On May 3, 2018, French President Emmanuel Macron made the term “Indo-Pacific” a concept of French foreign policy for the first time—shortly after Chinese Foreign Minister Wang Yi had publicly dismissed the concept as an “attention-grabbing idea” that “will dissipate like ocean foam.”1
Macron’s speech, given at the Garden Island military base in Sydney, Australia, differed substantially in its objectives and content from President Donald Trump’s introduction of his own Indo-Pacific strategy in November 2017. Each strategy unveiled underlines that the United States’ and China’s radically opposing interests, in the Indo-Pacific and globally, are a central driver of contemporary international relations. However, naturally, France and the United States take different positions on the state of affairs. While both countries oppose China’s hegemonic designs, France is uncomfortable with the widening gulf between the United States and China.
France’s approach to the Indo-Pacific aims to protect the country’s international position and its specific interests—notably, in the overseas territories that anchor and give credibility to the French strategy. But the strategy’s implementation, a delicate exercise, will continually require French decisionmakers to have a clear vision of these interests and to avoid any rhetoric or dangerous confrontation with China while maintaining a central—but not exclusive—place for the United States in its traditional system of alliances.
Emergence of the Indo-Pacific Concept
The term “Indo-Pacific” is not new—Japan and Australia articulated doctrines on the concept in 2007 and 2013, respectively. But it has always been viewed differently. Japan’s Free and Open Indo-Pacific Strategy focuses on enhancing global stability and prosperity, while Australia’s strategy aims to address an enduring dilemma: how to remain a safe and wealthy nation while reconciling its economic dependence on China with its strategic alliance with the United States.

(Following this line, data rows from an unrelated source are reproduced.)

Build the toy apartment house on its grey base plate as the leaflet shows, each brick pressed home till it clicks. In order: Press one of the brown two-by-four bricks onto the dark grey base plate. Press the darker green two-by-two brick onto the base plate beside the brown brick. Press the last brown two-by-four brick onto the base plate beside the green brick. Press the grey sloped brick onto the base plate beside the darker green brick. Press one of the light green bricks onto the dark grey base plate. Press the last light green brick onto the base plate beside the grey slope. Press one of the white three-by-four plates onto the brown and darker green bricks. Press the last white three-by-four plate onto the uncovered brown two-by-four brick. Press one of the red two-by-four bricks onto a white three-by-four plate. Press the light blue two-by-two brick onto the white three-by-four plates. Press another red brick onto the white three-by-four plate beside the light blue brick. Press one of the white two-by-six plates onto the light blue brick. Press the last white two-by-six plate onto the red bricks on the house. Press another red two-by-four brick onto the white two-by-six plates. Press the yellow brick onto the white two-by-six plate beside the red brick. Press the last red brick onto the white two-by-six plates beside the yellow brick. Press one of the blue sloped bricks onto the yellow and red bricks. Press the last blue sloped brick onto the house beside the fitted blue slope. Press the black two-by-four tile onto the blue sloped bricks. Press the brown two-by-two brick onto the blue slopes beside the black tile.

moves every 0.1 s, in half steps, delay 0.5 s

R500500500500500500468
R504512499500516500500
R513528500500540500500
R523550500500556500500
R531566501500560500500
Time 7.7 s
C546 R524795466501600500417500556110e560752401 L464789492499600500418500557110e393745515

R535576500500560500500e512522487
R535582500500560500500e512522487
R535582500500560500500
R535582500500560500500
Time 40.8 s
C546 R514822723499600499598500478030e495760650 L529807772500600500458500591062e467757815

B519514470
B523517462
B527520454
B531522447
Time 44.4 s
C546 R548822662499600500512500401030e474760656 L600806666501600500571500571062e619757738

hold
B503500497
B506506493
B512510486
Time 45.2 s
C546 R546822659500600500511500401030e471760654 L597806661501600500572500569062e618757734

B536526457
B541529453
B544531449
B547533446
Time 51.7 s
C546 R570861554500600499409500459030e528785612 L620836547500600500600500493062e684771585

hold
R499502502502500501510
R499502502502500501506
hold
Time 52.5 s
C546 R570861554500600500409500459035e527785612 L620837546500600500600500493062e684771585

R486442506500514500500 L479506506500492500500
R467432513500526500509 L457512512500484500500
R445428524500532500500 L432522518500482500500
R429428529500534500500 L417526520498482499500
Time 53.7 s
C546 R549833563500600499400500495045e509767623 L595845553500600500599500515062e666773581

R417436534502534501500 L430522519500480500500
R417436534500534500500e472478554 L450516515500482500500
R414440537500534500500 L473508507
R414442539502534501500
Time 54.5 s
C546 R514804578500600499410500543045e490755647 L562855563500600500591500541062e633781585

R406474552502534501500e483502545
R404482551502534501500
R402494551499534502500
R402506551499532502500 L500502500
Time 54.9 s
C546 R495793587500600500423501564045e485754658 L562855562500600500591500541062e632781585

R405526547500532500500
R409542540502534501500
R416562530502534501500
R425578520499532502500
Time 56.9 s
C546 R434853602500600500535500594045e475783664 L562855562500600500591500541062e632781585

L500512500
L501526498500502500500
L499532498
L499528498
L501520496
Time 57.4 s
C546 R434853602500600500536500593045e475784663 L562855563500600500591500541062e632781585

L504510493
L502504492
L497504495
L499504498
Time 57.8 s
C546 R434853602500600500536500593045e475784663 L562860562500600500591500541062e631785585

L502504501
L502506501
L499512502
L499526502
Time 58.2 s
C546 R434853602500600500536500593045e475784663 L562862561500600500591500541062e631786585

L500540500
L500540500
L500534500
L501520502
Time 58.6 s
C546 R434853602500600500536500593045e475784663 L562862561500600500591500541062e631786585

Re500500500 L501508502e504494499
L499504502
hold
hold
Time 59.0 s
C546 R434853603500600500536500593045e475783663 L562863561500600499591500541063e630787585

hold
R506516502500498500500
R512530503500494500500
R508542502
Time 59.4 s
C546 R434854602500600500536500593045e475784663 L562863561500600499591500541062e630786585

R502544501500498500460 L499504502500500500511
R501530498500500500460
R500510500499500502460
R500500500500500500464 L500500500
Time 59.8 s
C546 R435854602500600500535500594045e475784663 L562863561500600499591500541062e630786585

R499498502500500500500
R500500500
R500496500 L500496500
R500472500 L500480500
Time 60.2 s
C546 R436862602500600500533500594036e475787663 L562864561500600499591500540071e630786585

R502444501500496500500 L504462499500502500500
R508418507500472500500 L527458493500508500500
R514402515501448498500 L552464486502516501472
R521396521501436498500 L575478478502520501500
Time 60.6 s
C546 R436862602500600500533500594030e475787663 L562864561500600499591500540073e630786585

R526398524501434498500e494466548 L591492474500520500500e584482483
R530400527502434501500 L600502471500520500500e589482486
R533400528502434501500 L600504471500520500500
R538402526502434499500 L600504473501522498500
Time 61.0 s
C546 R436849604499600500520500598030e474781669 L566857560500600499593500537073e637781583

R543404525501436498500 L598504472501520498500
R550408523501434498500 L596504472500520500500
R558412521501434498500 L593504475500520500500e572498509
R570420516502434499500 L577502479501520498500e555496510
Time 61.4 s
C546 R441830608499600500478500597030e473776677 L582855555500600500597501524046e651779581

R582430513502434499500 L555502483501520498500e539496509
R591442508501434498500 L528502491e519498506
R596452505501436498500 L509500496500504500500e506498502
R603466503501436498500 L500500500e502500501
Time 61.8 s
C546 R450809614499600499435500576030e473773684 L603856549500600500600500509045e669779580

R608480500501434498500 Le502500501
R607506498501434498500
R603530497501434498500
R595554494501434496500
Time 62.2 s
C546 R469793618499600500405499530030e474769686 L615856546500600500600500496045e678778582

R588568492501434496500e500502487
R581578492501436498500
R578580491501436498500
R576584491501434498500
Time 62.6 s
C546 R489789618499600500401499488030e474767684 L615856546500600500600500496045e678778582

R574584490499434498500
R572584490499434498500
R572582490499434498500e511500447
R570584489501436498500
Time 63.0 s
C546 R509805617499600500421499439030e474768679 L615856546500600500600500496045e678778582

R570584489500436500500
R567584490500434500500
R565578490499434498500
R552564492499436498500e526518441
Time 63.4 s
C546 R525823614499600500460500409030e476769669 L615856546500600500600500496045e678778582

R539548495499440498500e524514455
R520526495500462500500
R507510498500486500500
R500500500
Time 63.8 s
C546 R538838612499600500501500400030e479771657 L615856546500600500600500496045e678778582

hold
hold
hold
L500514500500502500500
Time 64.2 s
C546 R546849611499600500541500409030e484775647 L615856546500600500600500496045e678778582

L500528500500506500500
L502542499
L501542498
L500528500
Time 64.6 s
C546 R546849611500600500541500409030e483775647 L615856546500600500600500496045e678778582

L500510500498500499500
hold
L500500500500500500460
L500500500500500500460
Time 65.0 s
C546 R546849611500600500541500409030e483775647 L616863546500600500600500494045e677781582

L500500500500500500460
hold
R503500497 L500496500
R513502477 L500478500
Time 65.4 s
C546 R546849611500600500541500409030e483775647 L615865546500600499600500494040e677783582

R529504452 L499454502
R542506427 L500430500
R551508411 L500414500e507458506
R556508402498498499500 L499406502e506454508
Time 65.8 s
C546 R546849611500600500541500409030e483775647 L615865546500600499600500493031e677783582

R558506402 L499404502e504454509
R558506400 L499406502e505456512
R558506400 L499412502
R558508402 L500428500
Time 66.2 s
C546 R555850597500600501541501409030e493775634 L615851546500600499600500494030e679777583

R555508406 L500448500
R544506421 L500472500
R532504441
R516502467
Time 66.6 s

When the term entered the strategic vocabulary of the United States, it gained even greater importance, as well as a more confrontational character.
The Indo-Pacific concept has evolved in response to two connected but distinct strategic developments: the projection of power from China outward, which has accelerated spectacularly since President Xi Jinping came to power, and the exacerbation of the Sino-American rivalry.
Still, the strategic implications of the term remain as vague as its geographic scope. Following Macron’s visit to Australia, the former director of the Australian Office of National Assessments, Allan Gyngell, argued that “the Indo-Pacific does not exist. Like Asia-Pacific or Asia itself, the Indo-Pacific is simply a way for governments to define an international environment suited to their policy objectives in particular circumstances.” In other words, the Indo-Pacific is not a predetermined space in which the national strategies of states fit. Instead, it is the states’ strategies that define the geography of the Indo-Pacific.
In fact, while the term implies the inclusion of the Indian and Pacific Oceans, even their boundaries are determined differently by different actors according to their own interests. For France, the Indo-Pacific space extends from the shores of East Africa and southern Africa to the coasts of North, Central, and South America; and for France’s Ministry of the Armed Forces, it is “a security continuum which extends from Djibouti to French Polynesia.”2 Alternatively, for the United States, it stops at India’s shores. Meanwhile, ASEAN asserts its own “centrality” there—a concept that refers to both the organization’s consensus-based decisionmaking apparatus (seen as a protection against hegemonic temptations) and to the geographical situation that makes ASEAN a link between the Indian and Pacific Oceans. For India, which views the Indo-Pacific largely through its Look East policy, the space includes the entire Indian Ocean.
These diverse understandings of the Indo-Pacific may be the reason for the term’s strategic relevance. Polysemy can, of course, be a source of miscommunication, as the desire of each actor to define the concept based on their own interests may impede productive dialogue. But the term—however it is understood—suggests that the space is shaped not just by Sino-American polarization but also by more nuanced engagements in the region.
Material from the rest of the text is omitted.